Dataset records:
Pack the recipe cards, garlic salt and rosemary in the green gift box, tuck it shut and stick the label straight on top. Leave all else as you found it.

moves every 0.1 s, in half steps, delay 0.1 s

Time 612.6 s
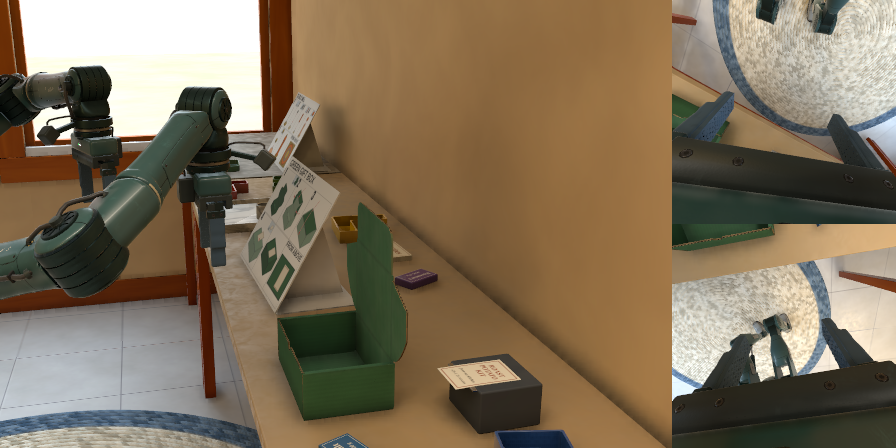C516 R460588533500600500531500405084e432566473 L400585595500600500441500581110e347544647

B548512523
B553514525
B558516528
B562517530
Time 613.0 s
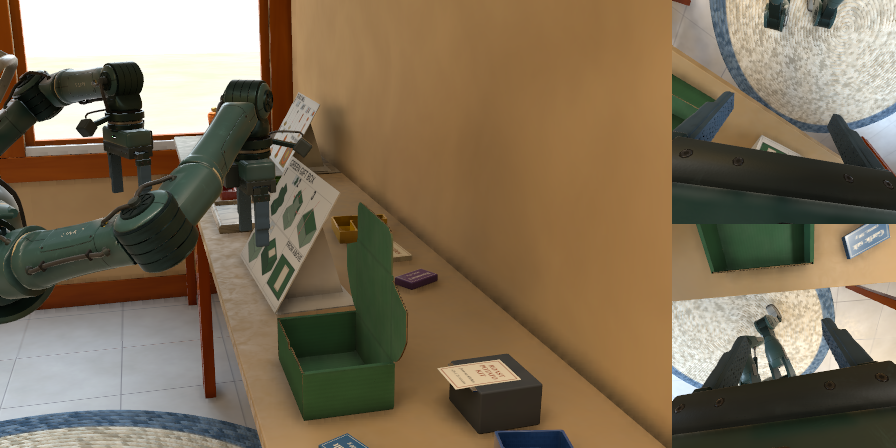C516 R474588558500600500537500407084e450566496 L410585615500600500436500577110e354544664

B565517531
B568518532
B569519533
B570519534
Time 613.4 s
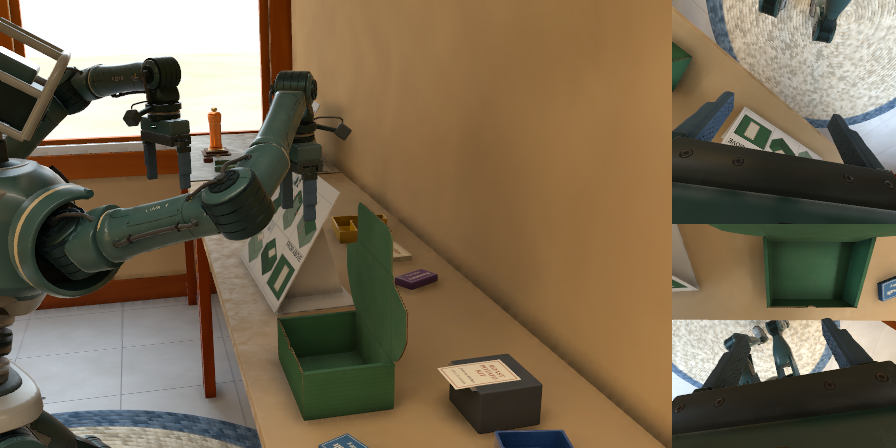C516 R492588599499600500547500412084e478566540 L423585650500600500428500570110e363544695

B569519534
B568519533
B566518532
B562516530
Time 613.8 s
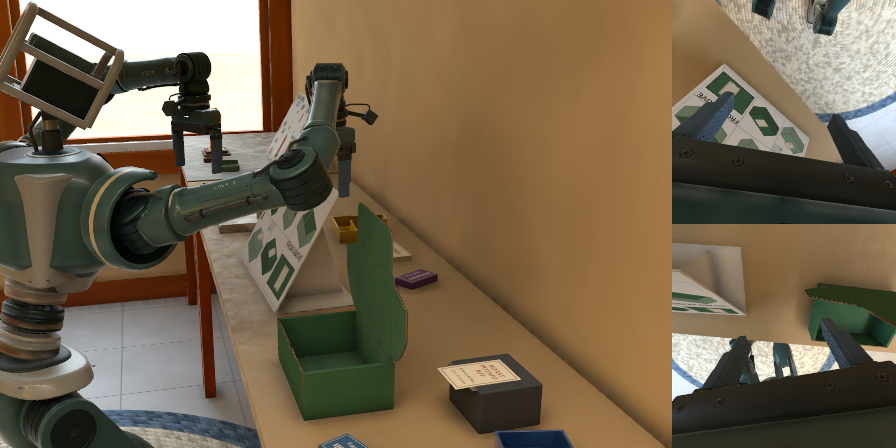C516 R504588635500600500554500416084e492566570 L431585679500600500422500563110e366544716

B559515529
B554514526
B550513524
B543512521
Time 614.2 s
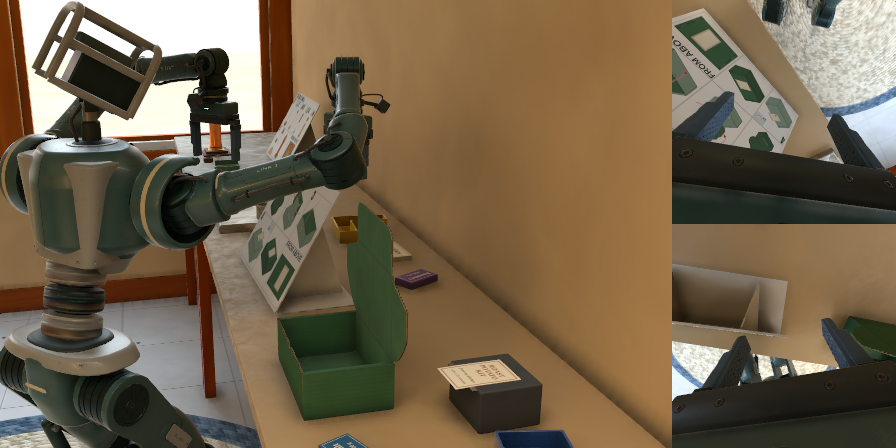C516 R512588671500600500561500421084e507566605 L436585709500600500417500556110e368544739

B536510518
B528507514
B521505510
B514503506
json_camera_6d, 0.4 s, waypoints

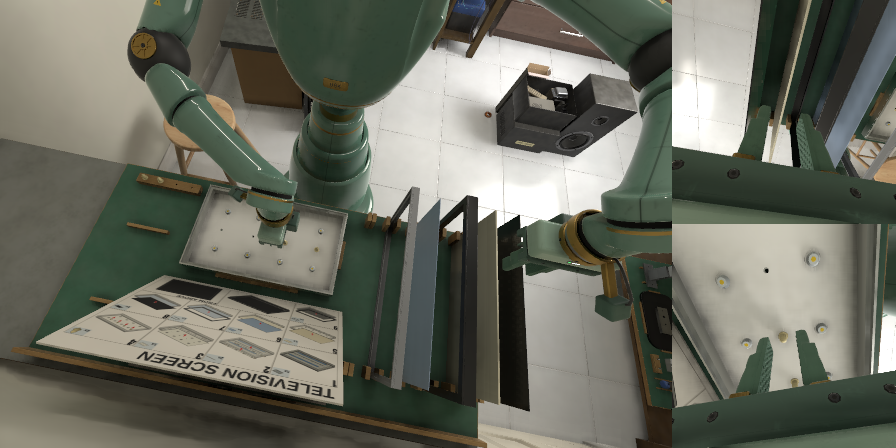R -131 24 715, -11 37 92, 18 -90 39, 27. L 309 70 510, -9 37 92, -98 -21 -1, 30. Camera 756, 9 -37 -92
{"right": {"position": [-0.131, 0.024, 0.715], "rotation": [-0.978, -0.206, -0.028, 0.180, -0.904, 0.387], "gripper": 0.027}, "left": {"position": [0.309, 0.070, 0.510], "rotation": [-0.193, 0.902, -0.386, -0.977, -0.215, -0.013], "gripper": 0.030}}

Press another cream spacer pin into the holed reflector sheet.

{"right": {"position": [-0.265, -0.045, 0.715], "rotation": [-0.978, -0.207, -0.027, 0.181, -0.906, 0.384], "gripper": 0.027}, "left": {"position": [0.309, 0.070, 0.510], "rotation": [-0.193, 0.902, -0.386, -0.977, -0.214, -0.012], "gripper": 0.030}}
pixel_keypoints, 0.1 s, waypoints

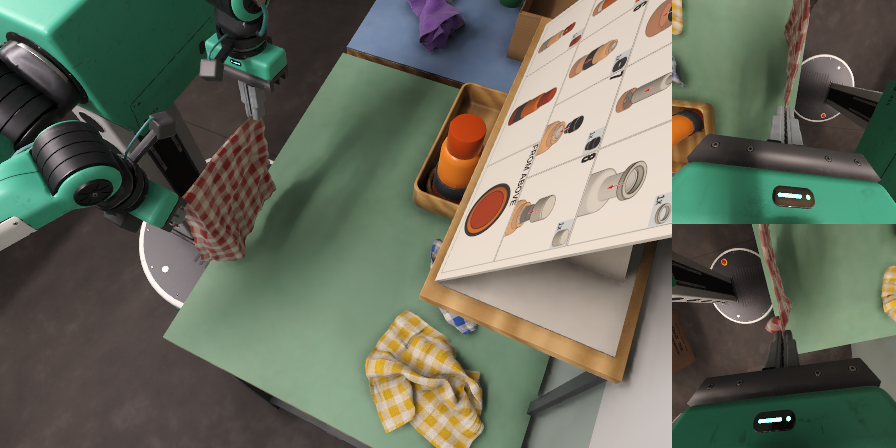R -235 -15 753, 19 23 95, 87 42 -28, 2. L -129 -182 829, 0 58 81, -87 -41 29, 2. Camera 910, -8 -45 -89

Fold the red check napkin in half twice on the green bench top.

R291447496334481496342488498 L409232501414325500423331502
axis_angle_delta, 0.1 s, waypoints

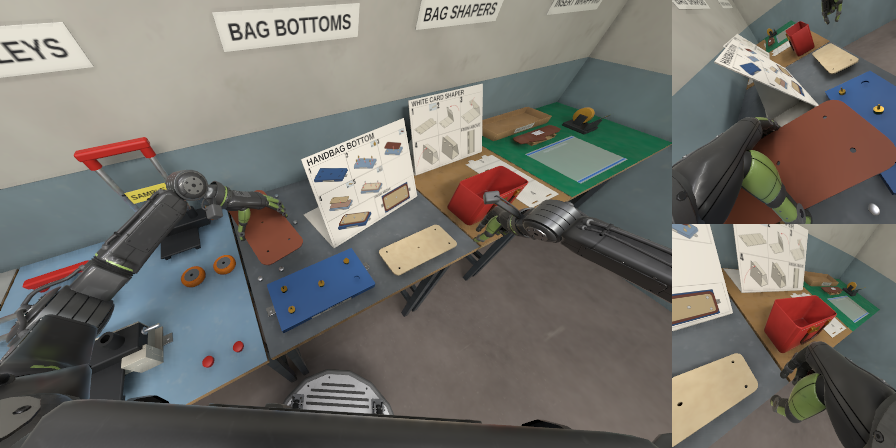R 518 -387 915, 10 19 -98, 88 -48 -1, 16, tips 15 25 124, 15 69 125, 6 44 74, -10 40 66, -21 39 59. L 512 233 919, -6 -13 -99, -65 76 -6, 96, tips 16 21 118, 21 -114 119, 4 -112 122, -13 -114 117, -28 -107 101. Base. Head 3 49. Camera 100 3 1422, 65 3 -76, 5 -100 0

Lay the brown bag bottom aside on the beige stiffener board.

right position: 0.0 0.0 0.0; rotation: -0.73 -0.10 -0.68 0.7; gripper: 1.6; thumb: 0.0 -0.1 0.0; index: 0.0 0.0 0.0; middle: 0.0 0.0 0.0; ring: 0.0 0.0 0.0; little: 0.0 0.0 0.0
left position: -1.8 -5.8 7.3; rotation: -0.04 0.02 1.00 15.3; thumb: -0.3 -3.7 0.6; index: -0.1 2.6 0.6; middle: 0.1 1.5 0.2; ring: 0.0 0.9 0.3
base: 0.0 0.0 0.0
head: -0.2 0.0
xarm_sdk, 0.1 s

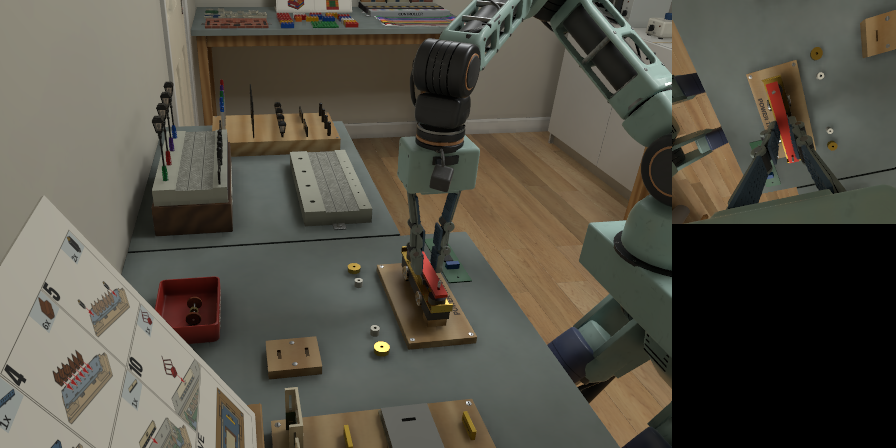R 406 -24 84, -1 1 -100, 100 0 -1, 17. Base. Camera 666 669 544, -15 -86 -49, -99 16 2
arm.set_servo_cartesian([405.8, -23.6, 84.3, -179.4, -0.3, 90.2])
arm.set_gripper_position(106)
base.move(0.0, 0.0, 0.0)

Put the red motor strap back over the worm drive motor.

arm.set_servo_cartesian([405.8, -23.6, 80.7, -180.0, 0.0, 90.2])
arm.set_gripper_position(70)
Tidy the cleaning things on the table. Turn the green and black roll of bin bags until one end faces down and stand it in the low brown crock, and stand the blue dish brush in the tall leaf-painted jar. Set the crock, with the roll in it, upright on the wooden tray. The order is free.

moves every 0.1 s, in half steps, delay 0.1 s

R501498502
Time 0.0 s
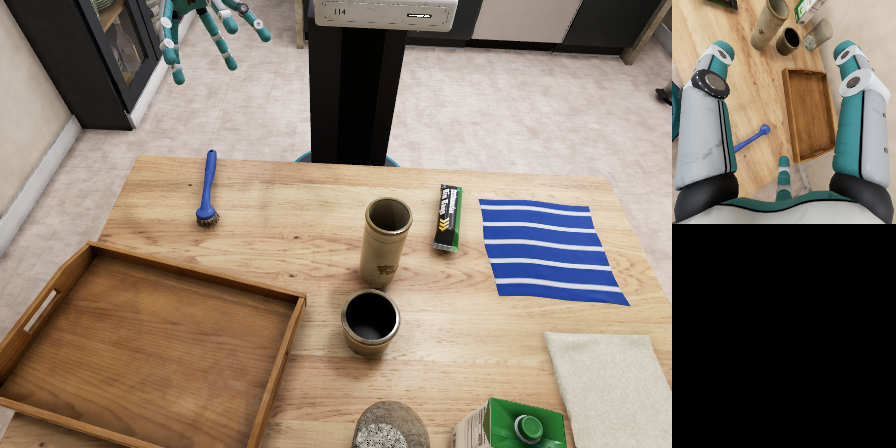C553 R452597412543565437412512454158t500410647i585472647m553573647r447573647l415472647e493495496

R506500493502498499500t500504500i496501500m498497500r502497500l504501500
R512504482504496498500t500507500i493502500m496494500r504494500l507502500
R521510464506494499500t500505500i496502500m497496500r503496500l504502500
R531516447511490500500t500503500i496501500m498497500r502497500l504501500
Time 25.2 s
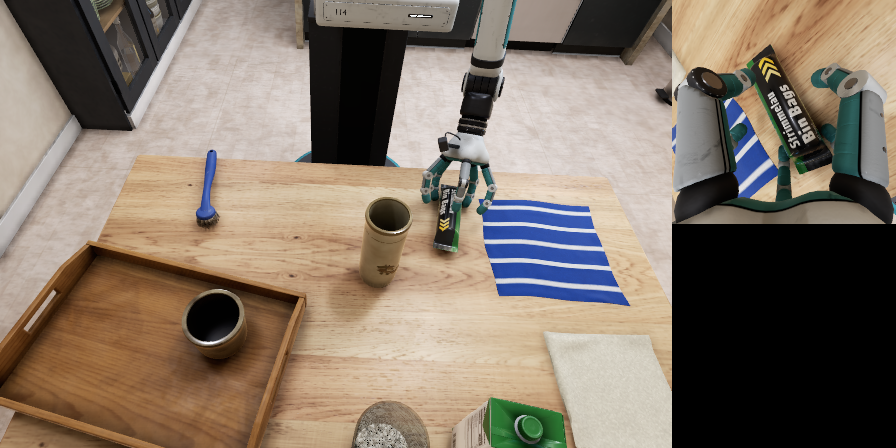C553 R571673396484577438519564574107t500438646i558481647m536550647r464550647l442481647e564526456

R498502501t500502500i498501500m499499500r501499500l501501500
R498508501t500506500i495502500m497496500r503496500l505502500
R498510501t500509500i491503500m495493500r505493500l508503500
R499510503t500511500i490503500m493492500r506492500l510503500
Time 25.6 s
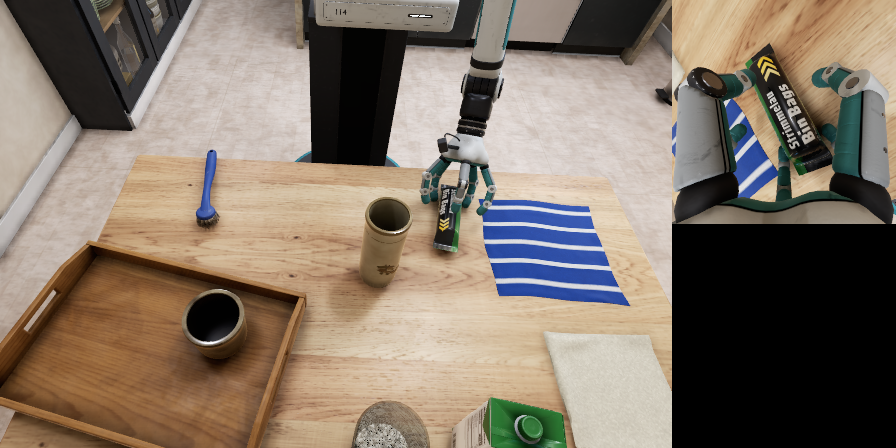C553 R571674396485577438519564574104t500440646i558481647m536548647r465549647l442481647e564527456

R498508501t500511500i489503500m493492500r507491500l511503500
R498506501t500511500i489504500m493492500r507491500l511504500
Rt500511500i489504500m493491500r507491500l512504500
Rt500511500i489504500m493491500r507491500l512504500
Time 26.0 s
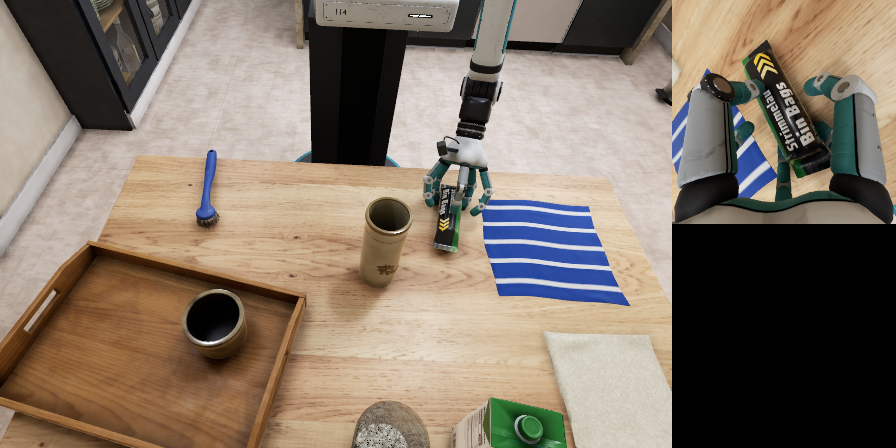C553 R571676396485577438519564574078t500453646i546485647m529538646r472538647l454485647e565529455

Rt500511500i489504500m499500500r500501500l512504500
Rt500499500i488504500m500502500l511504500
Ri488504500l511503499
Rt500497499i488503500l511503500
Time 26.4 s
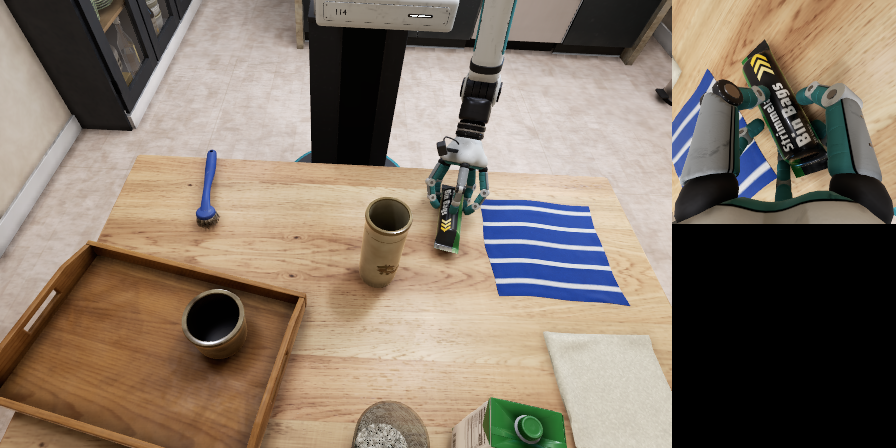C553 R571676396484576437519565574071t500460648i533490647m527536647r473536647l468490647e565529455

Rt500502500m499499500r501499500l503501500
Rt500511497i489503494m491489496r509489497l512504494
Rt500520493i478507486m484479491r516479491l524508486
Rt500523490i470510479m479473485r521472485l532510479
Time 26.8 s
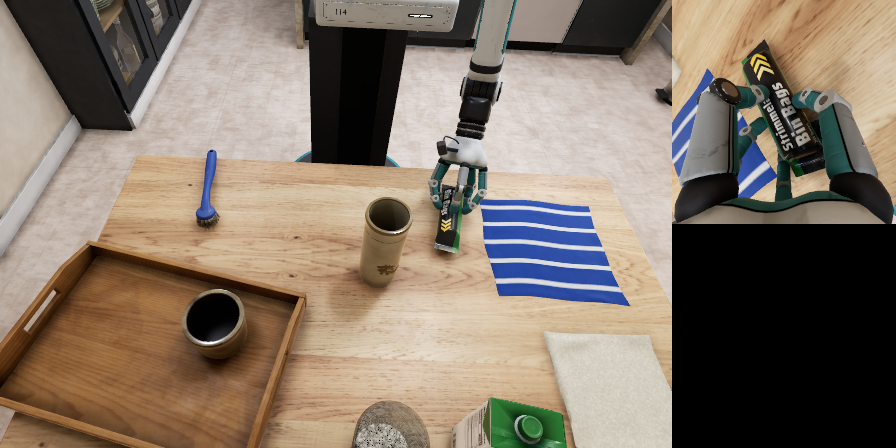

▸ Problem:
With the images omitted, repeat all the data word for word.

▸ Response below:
Pack the recipe cards, garlic salt and rosemary in the green gift box, tuck it shut and stick the label straight on top. Leave all else as you found it.

moves every 0.1 s, in half steps, delay 0.1 s

Time 612.6 s
C516 R460588533500600500531500405084e432566473 L400585595500600500441500581110e347544647

B548512523
B553514525
B558516528
B562517530
Time 613.0 s
C516 R474588558500600500537500407084e450566496 L410585615500600500436500577110e354544664

B565517531
B568518532
B569519533
B570519534
Time 613.4 s
C516 R492588599499600500547500412084e478566540 L423585650500600500428500570110e363544695

B569519534
B568519533
B566518532
B562516530
Time 613.8 s
C516 R504588635500600500554500416084e492566570 L431585679500600500422500563110e366544716

B559515529
B554514526
B550513524
B543512521
Time 614.2 s
C516 R512588671500600500561500421084e507566605 L436585709500600500417500556110e368544739

B536510518
B528507514
B521505510
B514503506
json_camera_6d, 0.4 s, waypoints

R -131 24 715, -11 37 92, 18 -90 39, 27. L 309 70 510, -9 37 92, -98 -21 -1, 30. Camera 756, 9 -37 -92
{"right": {"position": [-0.131, 0.024, 0.715], "rotation": [-0.978, -0.206, -0.028, 0.180, -0.904, 0.387], "gripper": 0.027}, "left": {"position": [0.309, 0.070, 0.510], "rotation": [-0.193, 0.902, -0.386, -0.977, -0.215, -0.013], "gripper": 0.030}}

Press another cream spacer pin into the holed reflector sheet.

{"right": {"position": [-0.265, -0.045, 0.715], "rotation": [-0.978, -0.207, -0.027, 0.181, -0.906, 0.384], "gripper": 0.027}, "left": {"position": [0.309, 0.070, 0.510], "rotation": [-0.193, 0.902, -0.386, -0.977, -0.214, -0.012], "gripper": 0.030}}
pixel_keypoints, 0.1 s, waypoints

R -235 -15 753, 19 23 95, 87 42 -28, 2. L -129 -182 829, 0 58 81, -87 -41 29, 2. Camera 910, -8 -45 -89

Fold the red check napkin in half twice on the green bench top.

R291447496334481496342488498 L409232501414325500423331502
axis_angle_delta, 0.1 s, waypoints

R 518 -387 915, 10 19 -98, 88 -48 -1, 16, tips 15 25 124, 15 69 125, 6 44 74, -10 40 66, -21 39 59. L 512 233 919, -6 -13 -99, -65 76 -6, 96, tips 16 21 118, 21 -114 119, 4 -112 122, -13 -114 117, -28 -107 101. Base. Head 3 49. Camera 100 3 1422, 65 3 -76, 5 -100 0

Lay the brown bag bottom aside on the beige stiffener board.

right position: 0.0 0.0 0.0; rotation: -0.73 -0.10 -0.68 0.7; gripper: 1.6; thumb: 0.0 -0.1 0.0; index: 0.0 0.0 0.0; middle: 0.0 0.0 0.0; ring: 0.0 0.0 0.0; little: 0.0 0.0 0.0
left position: -1.8 -5.8 7.3; rotation: -0.04 0.02 1.00 15.3; thumb: -0.3 -3.7 0.6; index: -0.1 2.6 0.6; middle: 0.1 1.5 0.2; ring: 0.0 0.9 0.3
base: 0.0 0.0 0.0
head: -0.2 0.0
xarm_sdk, 0.1 s

R 406 -24 84, -1 1 -100, 100 0 -1, 17. Base. Camera 666 669 544, -15 -86 -49, -99 16 2
arm.set_servo_cartesian([405.8, -23.6, 84.3, -179.4, -0.3, 90.2])
arm.set_gripper_position(106)
base.move(0.0, 0.0, 0.0)

Put the red motor strap back over the worm drive motor.

arm.set_servo_cartesian([405.8, -23.6, 80.7, -180.0, 0.0, 90.2])
arm.set_gripper_position(70)
Tidy the cleaning things on the table. Turn the green and black roll of bin bags until one end faces down and stand it in the low brown crock, and stand the blue dish brush in the tall leaf-painted jar. Set the crock, with the roll in it, upright on the wooden tray. The order is free.

moves every 0.1 s, in half steps, delay 0.1 s

R501498502
Time 0.0 s
C553 R452597412543565437412512454158t500410647i585472647m553573647r447573647l415472647e493495496

R506500493502498499500t500504500i496501500m498497500r502497500l504501500
R512504482504496498500t500507500i493502500m496494500r504494500l507502500
R521510464506494499500t500505500i496502500m497496500r503496500l504502500
R531516447511490500500t500503500i496501500m498497500r502497500l504501500
Time 25.2 s
C553 R571673396484577438519564574107t500438646i558481647m536550647r464550647l442481647e564526456

R498502501t500502500i498501500m499499500r501499500l501501500
R498508501t500506500i495502500m497496500r503496500l505502500
R498510501t500509500i491503500m495493500r505493500l508503500
R499510503t500511500i490503500m493492500r506492500l510503500
Time 25.6 s
C553 R571674396485577438519564574104t500440646i558481647m536548647r465549647l442481647e564527456

R498508501t500511500i489503500m493492500r507491500l511503500
R498506501t500511500i489504500m493492500r507491500l511504500
Rt500511500i489504500m493491500r507491500l512504500
Rt500511500i489504500m493491500r507491500l512504500
Time 26.0 s
C553 R571676396485577438519564574078t500453646i546485647m529538646r472538647l454485647e565529455

Rt500511500i489504500m499500500r500501500l512504500
Rt500499500i488504500m500502500l511504500
Ri488504500l511503499
Rt500497499i488503500l511503500
Time 26.4 s
C553 R571676396484576437519565574071t500460648i533490647m527536647r473536647l468490647e565529455

Rt500502500m499499500r501499500l503501500
Rt500511497i489503494m491489496r509489497l512504494
Rt500520493i478507486m484479491r516479491l524508486
Rt500523490i470510479m479473485r521472485l532510479
Time 26.8 s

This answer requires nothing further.